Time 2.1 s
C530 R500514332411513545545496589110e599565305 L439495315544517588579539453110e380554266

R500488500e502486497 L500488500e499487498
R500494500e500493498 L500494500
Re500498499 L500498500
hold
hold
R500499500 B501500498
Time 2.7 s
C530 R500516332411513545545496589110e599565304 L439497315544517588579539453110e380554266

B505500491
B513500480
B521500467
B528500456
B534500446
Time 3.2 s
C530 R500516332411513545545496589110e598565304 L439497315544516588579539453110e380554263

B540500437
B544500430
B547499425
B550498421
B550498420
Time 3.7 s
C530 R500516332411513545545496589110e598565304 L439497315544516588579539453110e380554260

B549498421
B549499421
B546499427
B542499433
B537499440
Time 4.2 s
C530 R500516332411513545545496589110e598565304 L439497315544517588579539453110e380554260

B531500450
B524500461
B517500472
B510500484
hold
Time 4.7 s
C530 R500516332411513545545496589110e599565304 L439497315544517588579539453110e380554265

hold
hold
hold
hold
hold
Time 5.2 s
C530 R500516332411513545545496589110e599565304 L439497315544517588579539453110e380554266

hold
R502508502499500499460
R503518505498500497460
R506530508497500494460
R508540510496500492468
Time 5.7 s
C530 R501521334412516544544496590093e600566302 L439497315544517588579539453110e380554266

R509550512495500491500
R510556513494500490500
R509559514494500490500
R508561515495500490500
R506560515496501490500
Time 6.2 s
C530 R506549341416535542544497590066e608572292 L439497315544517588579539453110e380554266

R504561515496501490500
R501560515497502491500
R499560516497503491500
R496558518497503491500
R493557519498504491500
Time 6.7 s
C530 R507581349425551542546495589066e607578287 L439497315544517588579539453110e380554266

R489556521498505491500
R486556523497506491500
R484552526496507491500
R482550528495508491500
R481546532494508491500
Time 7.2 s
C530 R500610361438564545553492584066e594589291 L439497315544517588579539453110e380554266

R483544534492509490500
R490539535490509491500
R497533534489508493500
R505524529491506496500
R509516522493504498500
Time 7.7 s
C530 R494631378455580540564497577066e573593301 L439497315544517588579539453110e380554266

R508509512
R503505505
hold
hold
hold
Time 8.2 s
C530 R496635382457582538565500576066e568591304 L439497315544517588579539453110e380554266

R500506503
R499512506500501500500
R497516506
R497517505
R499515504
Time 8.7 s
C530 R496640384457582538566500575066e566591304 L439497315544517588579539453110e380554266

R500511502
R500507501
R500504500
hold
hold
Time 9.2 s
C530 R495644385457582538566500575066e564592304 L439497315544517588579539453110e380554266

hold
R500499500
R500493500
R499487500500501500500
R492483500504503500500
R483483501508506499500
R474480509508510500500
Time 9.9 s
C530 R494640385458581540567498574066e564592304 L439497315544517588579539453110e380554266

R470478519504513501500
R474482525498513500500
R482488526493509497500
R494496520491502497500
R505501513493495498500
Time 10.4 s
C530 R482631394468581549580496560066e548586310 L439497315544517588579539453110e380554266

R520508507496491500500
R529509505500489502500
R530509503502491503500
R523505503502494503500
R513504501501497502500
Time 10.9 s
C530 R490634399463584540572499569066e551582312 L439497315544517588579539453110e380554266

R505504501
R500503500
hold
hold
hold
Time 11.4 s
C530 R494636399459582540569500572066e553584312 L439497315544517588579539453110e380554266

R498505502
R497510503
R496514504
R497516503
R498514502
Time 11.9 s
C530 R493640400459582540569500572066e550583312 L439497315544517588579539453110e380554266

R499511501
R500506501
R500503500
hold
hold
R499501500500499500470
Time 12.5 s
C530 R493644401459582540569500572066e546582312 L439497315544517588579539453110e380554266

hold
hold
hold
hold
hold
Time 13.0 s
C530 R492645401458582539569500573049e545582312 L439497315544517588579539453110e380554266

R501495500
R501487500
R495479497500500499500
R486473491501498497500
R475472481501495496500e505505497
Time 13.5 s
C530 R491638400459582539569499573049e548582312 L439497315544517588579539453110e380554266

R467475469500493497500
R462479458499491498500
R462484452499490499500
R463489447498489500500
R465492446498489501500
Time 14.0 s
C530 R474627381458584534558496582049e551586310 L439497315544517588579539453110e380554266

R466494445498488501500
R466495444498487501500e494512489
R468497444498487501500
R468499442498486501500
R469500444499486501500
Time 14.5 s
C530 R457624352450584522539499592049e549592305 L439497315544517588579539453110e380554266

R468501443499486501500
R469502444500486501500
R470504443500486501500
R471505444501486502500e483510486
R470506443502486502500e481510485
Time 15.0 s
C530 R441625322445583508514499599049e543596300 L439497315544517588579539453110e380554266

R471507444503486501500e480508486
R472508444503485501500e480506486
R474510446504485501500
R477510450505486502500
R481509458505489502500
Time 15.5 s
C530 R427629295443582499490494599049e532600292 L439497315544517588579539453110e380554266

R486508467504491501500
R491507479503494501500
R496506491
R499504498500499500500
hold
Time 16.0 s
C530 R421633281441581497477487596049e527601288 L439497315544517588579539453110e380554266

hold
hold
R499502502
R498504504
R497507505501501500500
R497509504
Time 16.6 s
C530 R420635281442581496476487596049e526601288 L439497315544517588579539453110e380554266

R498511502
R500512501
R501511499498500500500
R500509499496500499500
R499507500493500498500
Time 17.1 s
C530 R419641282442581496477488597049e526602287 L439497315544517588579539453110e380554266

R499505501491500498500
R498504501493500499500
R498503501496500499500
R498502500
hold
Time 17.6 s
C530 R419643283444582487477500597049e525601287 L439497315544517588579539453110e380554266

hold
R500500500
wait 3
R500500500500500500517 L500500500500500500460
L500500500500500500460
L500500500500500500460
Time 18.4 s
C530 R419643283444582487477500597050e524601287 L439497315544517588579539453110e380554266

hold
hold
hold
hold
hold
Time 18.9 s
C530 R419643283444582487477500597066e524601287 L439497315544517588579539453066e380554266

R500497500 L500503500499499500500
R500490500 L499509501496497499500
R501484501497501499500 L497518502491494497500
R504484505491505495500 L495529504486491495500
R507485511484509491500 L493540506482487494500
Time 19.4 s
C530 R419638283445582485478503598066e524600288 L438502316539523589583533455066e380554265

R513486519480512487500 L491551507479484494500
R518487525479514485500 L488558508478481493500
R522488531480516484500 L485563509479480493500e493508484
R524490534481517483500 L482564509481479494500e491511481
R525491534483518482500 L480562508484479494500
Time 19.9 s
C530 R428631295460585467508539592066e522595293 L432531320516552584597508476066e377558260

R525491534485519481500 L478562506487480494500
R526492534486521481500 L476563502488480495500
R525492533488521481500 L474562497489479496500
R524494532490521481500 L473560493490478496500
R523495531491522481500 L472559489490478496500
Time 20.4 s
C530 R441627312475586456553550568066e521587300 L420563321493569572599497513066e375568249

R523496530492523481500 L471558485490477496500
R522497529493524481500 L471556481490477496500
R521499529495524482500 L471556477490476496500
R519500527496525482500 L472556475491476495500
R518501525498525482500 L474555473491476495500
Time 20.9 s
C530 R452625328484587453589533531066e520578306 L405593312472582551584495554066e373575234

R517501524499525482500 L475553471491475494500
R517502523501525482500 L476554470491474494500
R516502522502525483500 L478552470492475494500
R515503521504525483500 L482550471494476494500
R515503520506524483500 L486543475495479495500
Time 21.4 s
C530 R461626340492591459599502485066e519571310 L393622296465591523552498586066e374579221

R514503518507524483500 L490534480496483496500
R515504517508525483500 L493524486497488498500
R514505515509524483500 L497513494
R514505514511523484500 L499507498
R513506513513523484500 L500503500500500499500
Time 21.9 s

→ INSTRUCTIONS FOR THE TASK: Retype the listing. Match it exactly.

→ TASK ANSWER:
Time 2.1 s
C530 R500514332411513545545496589110e599565305 L439495315544517588579539453110e380554266

R500488500e502486497 L500488500e499487498
R500494500e500493498 L500494500
Re500498499 L500498500
hold
hold
R500499500 B501500498
Time 2.7 s
C530 R500516332411513545545496589110e599565304 L439497315544517588579539453110e380554266

B505500491
B513500480
B521500467
B528500456
B534500446
Time 3.2 s
C530 R500516332411513545545496589110e598565304 L439497315544516588579539453110e380554263

B540500437
B544500430
B547499425
B550498421
B550498420
Time 3.7 s
C530 R500516332411513545545496589110e598565304 L439497315544516588579539453110e380554260

B549498421
B549499421
B546499427
B542499433
B537499440
Time 4.2 s
C530 R500516332411513545545496589110e598565304 L439497315544517588579539453110e380554260

B531500450
B524500461
B517500472
B510500484
hold
Time 4.7 s
C530 R500516332411513545545496589110e599565304 L439497315544517588579539453110e380554265

hold
hold
hold
hold
hold
Time 5.2 s
C530 R500516332411513545545496589110e599565304 L439497315544517588579539453110e380554266

hold
R502508502499500499460
R503518505498500497460
R506530508497500494460
R508540510496500492468
Time 5.7 s
C530 R501521334412516544544496590093e600566302 L439497315544517588579539453110e380554266

R509550512495500491500
R510556513494500490500
R509559514494500490500
R508561515495500490500
R506560515496501490500
Time 6.2 s
C530 R506549341416535542544497590066e608572292 L439497315544517588579539453110e380554266

R504561515496501490500
R501560515497502491500
R499560516497503491500
R496558518497503491500
R493557519498504491500
Time 6.7 s
C530 R507581349425551542546495589066e607578287 L439497315544517588579539453110e380554266

R489556521498505491500
R486556523497506491500
R484552526496507491500
R482550528495508491500
R481546532494508491500
Time 7.2 s
C530 R500610361438564545553492584066e594589291 L439497315544517588579539453110e380554266

R483544534492509490500
R490539535490509491500
R497533534489508493500
R505524529491506496500
R509516522493504498500
Time 7.7 s
C530 R494631378455580540564497577066e573593301 L439497315544517588579539453110e380554266

R508509512
R503505505
hold
hold
hold
Time 8.2 s
C530 R496635382457582538565500576066e568591304 L439497315544517588579539453110e380554266

R500506503
R499512506500501500500
R497516506
R497517505
R499515504
Time 8.7 s
C530 R496640384457582538566500575066e566591304 L439497315544517588579539453110e380554266

R500511502
R500507501
R500504500
hold
hold
Time 9.2 s
C530 R495644385457582538566500575066e564592304 L439497315544517588579539453110e380554266

hold
R500499500
R500493500
R499487500500501500500
R492483500504503500500
R483483501508506499500
R474480509508510500500
Time 9.9 s
C530 R494640385458581540567498574066e564592304 L439497315544517588579539453110e380554266

R470478519504513501500
R474482525498513500500
R482488526493509497500
R494496520491502497500
R505501513493495498500
Time 10.4 s
C530 R482631394468581549580496560066e548586310 L439497315544517588579539453110e380554266

R520508507496491500500
R529509505500489502500
R530509503502491503500
R523505503502494503500
R513504501501497502500
Time 10.9 s
C530 R490634399463584540572499569066e551582312 L439497315544517588579539453110e380554266

R505504501
R500503500
hold
hold
hold
Time 11.4 s
C530 R494636399459582540569500572066e553584312 L439497315544517588579539453110e380554266

R498505502
R497510503
R496514504
R497516503
R498514502
Time 11.9 s
C530 R493640400459582540569500572066e550583312 L439497315544517588579539453110e380554266

R499511501
R500506501
R500503500
hold
hold
R499501500500499500470
Time 12.5 s
C530 R493644401459582540569500572066e546582312 L439497315544517588579539453110e380554266

hold
hold
hold
hold
hold
Time 13.0 s
C530 R492645401458582539569500573049e545582312 L439497315544517588579539453110e380554266

R501495500
R501487500
R495479497500500499500
R486473491501498497500
R475472481501495496500e505505497
Time 13.5 s
C530 R491638400459582539569499573049e548582312 L439497315544517588579539453110e380554266

R467475469500493497500
R462479458499491498500
R462484452499490499500
R463489447498489500500
R465492446498489501500
Time 14.0 s
C530 R474627381458584534558496582049e551586310 L439497315544517588579539453110e380554266

R466494445498488501500
R466495444498487501500e494512489
R468497444498487501500
R468499442498486501500
R469500444499486501500
Time 14.5 s
C530 R457624352450584522539499592049e549592305 L439497315544517588579539453110e380554266

R468501443499486501500
R469502444500486501500
R470504443500486501500
R471505444501486502500e483510486
R470506443502486502500e481510485
Time 15.0 s
C530 R441625322445583508514499599049e543596300 L439497315544517588579539453110e380554266

R471507444503486501500e480508486
R472508444503485501500e480506486
R474510446504485501500
R477510450505486502500
R481509458505489502500
Time 15.5 s
C530 R427629295443582499490494599049e532600292 L439497315544517588579539453110e380554266

R486508467504491501500
R491507479503494501500
R496506491
R499504498500499500500
hold
Time 16.0 s
C530 R421633281441581497477487596049e527601288 L439497315544517588579539453110e380554266

hold
hold
R499502502
R498504504
R497507505501501500500
R497509504
Time 16.6 s
C530 R420635281442581496476487596049e526601288 L439497315544517588579539453110e380554266

R498511502
R500512501
R501511499498500500500
R500509499496500499500
R499507500493500498500
Time 17.1 s
C530 R419641282442581496477488597049e526602287 L439497315544517588579539453110e380554266

R499505501491500498500
R498504501493500499500
R498503501496500499500
R498502500
hold
Time 17.6 s
C530 R419643283444582487477500597049e525601287 L439497315544517588579539453110e380554266

hold
R500500500
wait 3
R500500500500500500517 L500500500500500500460
L500500500500500500460
L500500500500500500460
Time 18.4 s
C530 R419643283444582487477500597050e524601287 L439497315544517588579539453110e380554266

hold
hold
hold
hold
hold
Time 18.9 s
C530 R419643283444582487477500597066e524601287 L439497315544517588579539453066e380554266

R500497500 L500503500499499500500
R500490500 L499509501496497499500
R501484501497501499500 L497518502491494497500
R504484505491505495500 L495529504486491495500
R507485511484509491500 L493540506482487494500
Time 19.4 s
C530 R419638283445582485478503598066e524600288 L438502316539523589583533455066e380554265

R513486519480512487500 L491551507479484494500
R518487525479514485500 L488558508478481493500
R522488531480516484500 L485563509479480493500e493508484
R524490534481517483500 L482564509481479494500e491511481
R525491534483518482500 L480562508484479494500
Time 19.9 s
C530 R428631295460585467508539592066e522595293 L432531320516552584597508476066e377558260

R525491534485519481500 L478562506487480494500
R526492534486521481500 L476563502488480495500
R525492533488521481500 L474562497489479496500
R524494532490521481500 L473560493490478496500
R523495531491522481500 L472559489490478496500
Time 20.4 s
C530 R441627312475586456553550568066e521587300 L420563321493569572599497513066e375568249

R523496530492523481500 L471558485490477496500
R522497529493524481500 L471556481490477496500
R521499529495524482500 L471556477490476496500
R519500527496525482500 L472556475491476495500
R518501525498525482500 L474555473491476495500
Time 20.9 s
C530 R452625328484587453589533531066e520578306 L405593312472582551584495554066e373575234

R517501524499525482500 L475553471491475494500
R517502523501525482500 L476554470491474494500
R516502522502525483500 L478552470492475494500
R515503521504525483500 L482550471494476494500
R515503520506524483500 L486543475495479495500
Time 21.4 s
C530 R461626340492591459599502485066e519571310 L393622296465591523552498586066e374579221

R514503518507524483500 L490534480496483496500
R515504517508525483500 L493524486497488498500
R514505515509524483500 L497513494
R514505514511523484500 L499507498
R513506513513523484500 L500503500500500499500
Time 21.9 s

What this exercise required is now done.